As the automation flywheel begins to pick up speed, the benefits from the program start to emerge clearly:
- Increased productivity
- Happier employees
- More satisfied customers
Seeing the value and ROI, the company invests even more in the automation program and the wheel keeps spinning.
Then, something amazing happens.
There is a breakthrough that triggers another gear to the flywheel. Some of the employees become so enamored by the possibilities of automation that they begin tinkering with process automations themselves. They build automations to improve their own personal workflows. They look at the way they work and see 10 minutes here, or 20 minutes there, that can be saved by software robots doing the work for them.
Step 6: Citizen developers build their own ideas
These employees—who are usually a bit more technically savvy—are known as citizen developers. They download UiPath StudioX and start creating. StudioX is a no-code tool that makes it easy for citizen developers to automate their mundane work tasks. It doesn’t take much to learn how to do this. Most people are ready to go after a single day of training.
Now, their robots are loaded with both the company-provided automations and the ones they built themselves.

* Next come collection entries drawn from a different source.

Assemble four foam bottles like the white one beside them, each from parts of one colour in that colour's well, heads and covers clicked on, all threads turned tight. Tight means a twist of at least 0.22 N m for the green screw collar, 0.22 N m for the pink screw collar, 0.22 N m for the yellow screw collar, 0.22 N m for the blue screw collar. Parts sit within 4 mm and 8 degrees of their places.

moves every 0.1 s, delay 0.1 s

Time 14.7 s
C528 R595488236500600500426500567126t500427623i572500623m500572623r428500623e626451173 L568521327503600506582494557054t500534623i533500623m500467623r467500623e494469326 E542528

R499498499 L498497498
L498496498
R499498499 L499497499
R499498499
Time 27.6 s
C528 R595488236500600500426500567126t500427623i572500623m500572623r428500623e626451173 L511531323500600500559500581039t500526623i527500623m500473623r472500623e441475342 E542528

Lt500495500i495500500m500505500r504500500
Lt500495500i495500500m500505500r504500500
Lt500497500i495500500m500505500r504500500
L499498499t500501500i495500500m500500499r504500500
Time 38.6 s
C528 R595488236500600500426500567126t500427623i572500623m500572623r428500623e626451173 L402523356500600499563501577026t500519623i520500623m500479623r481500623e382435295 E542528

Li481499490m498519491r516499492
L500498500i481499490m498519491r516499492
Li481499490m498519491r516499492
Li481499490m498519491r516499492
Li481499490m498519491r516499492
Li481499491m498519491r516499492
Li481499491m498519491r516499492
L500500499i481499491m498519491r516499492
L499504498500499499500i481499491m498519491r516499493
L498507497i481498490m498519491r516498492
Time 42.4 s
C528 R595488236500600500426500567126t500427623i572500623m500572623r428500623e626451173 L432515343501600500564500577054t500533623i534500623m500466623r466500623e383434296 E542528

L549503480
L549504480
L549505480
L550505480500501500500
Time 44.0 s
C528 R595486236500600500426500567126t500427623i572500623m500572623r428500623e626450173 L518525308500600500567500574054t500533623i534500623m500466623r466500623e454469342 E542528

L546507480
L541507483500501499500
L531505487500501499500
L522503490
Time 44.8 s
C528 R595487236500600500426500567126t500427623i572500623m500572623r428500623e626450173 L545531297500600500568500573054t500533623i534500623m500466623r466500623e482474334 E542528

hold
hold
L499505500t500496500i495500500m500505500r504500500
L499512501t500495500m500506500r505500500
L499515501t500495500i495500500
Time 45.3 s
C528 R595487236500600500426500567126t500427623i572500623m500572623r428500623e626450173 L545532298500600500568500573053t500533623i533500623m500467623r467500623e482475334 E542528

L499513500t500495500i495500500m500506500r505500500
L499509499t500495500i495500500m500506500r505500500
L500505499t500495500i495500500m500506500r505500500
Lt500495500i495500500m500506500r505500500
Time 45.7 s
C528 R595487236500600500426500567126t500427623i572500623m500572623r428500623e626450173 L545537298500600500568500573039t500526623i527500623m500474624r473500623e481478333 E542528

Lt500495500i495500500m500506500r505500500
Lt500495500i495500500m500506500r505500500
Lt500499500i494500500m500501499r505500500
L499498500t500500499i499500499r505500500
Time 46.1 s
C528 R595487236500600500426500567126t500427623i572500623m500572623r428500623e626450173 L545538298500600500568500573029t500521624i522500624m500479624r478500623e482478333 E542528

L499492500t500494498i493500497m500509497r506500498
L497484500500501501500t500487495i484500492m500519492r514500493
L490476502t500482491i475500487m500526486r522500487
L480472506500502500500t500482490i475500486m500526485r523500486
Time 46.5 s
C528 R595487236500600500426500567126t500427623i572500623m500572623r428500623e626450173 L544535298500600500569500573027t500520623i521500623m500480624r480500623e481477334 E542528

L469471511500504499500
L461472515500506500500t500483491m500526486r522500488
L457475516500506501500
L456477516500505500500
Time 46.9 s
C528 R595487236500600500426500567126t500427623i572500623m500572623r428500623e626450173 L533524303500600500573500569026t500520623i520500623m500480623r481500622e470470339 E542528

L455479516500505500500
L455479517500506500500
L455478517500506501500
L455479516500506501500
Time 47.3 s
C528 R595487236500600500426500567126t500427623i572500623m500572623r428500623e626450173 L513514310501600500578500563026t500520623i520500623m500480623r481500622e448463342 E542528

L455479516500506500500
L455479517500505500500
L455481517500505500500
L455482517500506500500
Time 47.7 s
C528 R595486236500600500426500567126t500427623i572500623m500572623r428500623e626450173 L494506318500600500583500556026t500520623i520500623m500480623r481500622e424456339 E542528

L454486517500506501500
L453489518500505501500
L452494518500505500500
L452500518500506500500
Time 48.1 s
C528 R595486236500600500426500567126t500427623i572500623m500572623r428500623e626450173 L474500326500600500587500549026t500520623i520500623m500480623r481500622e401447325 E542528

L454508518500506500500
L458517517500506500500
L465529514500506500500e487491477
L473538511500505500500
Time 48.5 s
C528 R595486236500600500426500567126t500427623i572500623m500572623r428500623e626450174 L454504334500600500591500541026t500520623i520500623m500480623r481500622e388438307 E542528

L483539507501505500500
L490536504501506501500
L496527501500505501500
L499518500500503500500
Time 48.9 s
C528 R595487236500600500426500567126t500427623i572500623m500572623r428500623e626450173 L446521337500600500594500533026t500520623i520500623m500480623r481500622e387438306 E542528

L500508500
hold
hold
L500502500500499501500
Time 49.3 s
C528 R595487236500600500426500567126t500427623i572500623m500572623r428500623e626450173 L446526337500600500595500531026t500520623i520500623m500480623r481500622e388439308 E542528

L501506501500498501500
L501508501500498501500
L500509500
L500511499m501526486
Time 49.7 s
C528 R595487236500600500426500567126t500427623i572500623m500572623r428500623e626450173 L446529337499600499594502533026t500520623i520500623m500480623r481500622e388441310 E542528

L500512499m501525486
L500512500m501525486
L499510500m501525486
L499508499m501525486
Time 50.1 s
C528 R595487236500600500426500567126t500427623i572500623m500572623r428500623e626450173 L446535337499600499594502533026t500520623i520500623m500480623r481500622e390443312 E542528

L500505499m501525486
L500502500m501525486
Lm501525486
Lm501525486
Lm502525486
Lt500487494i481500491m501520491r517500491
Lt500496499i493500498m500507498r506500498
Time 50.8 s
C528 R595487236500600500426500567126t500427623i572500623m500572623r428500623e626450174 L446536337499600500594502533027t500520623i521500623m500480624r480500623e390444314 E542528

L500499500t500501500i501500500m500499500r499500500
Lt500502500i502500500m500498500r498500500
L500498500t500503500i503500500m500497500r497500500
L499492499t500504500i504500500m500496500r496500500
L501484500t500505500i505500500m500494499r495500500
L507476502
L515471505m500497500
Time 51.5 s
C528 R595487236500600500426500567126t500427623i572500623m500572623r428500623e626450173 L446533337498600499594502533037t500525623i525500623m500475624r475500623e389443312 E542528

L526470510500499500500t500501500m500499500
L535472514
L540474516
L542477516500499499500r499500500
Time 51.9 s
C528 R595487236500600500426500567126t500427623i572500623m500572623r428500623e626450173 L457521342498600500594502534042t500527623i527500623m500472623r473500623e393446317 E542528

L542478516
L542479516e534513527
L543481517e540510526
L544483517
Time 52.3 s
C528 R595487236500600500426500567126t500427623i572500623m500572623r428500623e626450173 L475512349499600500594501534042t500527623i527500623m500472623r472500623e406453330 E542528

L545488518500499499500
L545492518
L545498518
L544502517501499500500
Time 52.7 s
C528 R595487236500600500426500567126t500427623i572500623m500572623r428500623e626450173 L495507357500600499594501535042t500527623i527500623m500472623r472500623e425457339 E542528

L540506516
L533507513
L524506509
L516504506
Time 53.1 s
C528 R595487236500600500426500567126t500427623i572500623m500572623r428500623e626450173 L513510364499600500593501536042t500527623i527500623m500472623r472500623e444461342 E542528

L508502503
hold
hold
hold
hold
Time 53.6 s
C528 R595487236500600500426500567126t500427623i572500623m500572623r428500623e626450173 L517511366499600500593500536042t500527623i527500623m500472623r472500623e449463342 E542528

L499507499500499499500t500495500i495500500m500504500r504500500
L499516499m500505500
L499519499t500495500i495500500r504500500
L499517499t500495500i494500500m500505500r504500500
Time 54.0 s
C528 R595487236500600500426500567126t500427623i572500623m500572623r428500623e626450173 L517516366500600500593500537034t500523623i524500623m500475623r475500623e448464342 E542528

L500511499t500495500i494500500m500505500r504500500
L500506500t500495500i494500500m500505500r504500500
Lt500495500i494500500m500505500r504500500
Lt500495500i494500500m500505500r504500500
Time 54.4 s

For example, they may have the invoice processing automation previously described, a ‘start my day’ automation that logs them into all of their applications and organizes their calendar, and then a few smaller automations that are unique to them.
Step 7: Submit the code to the CoE
To ensure they are safe and secure, the personalized automations are checked into the CoE.
Step 8: CoE governs automations
The CoE will also apply other forms of governance. For example, they will add functionality if necessary or tweak to match best practices. They will also assess the usefulness of the automations for others. And here is where we spin the automation flywheel even faster.
Step 9: CoE provides automations to employees
When a citizen developer creates an automation that can distributed across the company, Then the flywheel picks up yet another gear. The CoE is coming up with ideas and building automations for everyone, employees are submitting ideas for the CoE to build, and now you have employees building automations as well.
This can have a massive impact on the organization. For example, Nielsen has just distributed an automation to 3,000 employees that was originally created by one employee in Poland for themselves.
At this point, the automation program is humming. The flywheel phenomenon is helping to surface a massive number of automation ideas, and robot development is spread across the company as employees get in the game by suggesting ideas and building their own automations.
The flywheel enables RPA to become the accelerator of digital transformation as work is converted from manual, cross-application, human-driven workflows to digitized, automated workflows orchestrated by humans. The company has evolved, and the old ways of working are distant memories. Most importantly, the challenges of scaling automation programs and crossing the chasm have gone away. It all just sustains itself.
We didn’t dig too deeply into products here in this post. Instead we focused on the concept. However, I’ll be back with a part two that shows how the UiPath Platform can help you get your flywheel in gear.